Impact of the Slave Trade - 1 The slave trade depopulated some areas and deprived many African communities of their youngest and strongest men and women. The desire of slave traders to provide a constant supply of enslaved persons increased warfare in Africa ---- Coastal or near-coastal African chiefs and their followers, armed with guns acquired from the trade in enslaved people, increased raids and wars on neighboring peoples.

Impact of the Slave Trade - 2 The use of enslaved Africans remained largely acceptable to European society. Europeans continued to view Africans as inferior beings fit chiefly for slave labor.

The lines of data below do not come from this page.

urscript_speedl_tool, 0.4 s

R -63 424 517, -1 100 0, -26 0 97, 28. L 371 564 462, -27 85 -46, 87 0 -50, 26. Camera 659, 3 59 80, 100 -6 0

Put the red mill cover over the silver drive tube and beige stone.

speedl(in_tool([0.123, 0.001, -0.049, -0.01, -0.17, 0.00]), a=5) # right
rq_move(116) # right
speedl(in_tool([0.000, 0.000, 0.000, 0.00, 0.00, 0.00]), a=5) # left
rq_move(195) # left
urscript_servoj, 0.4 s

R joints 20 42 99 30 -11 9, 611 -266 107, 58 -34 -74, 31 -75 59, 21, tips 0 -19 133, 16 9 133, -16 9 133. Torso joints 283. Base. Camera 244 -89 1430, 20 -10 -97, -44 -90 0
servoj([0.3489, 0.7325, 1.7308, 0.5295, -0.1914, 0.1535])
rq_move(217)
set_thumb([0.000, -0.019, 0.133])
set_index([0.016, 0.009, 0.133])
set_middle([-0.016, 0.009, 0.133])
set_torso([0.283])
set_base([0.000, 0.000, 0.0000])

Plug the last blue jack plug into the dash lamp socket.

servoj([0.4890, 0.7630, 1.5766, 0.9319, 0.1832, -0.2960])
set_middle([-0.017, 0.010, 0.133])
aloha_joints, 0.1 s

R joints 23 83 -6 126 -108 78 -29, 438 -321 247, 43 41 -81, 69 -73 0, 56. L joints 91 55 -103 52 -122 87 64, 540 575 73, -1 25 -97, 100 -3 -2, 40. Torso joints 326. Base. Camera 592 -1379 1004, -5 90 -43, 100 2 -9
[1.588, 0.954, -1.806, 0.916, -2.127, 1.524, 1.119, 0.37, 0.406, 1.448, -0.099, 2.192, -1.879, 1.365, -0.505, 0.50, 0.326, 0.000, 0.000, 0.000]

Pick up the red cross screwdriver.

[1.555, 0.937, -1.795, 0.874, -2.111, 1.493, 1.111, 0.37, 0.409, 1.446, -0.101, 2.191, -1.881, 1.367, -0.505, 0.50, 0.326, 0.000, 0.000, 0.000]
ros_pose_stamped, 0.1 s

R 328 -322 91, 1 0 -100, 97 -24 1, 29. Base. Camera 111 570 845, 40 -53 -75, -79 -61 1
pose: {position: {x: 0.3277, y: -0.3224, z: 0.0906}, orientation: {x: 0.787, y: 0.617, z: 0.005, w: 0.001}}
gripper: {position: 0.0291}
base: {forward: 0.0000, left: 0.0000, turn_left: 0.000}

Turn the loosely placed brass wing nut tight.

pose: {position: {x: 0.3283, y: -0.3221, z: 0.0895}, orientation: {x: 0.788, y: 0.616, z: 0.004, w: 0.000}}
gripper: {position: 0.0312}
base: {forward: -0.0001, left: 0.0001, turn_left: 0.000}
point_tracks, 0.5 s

Not until the Quakers, began to condemn slavery in the 1770s did feelings against slavery begin to build in Europe.

Impact of the Slave Trade - 3 Even then, it was not until the French Revolution in the 1790s that the French abolished slavery. The British ended the slave trade in 1807 and abolished slavery throughout the empire in 1833. Slavery finally ended in the United States in the 1860’s with the oncoming Civil War.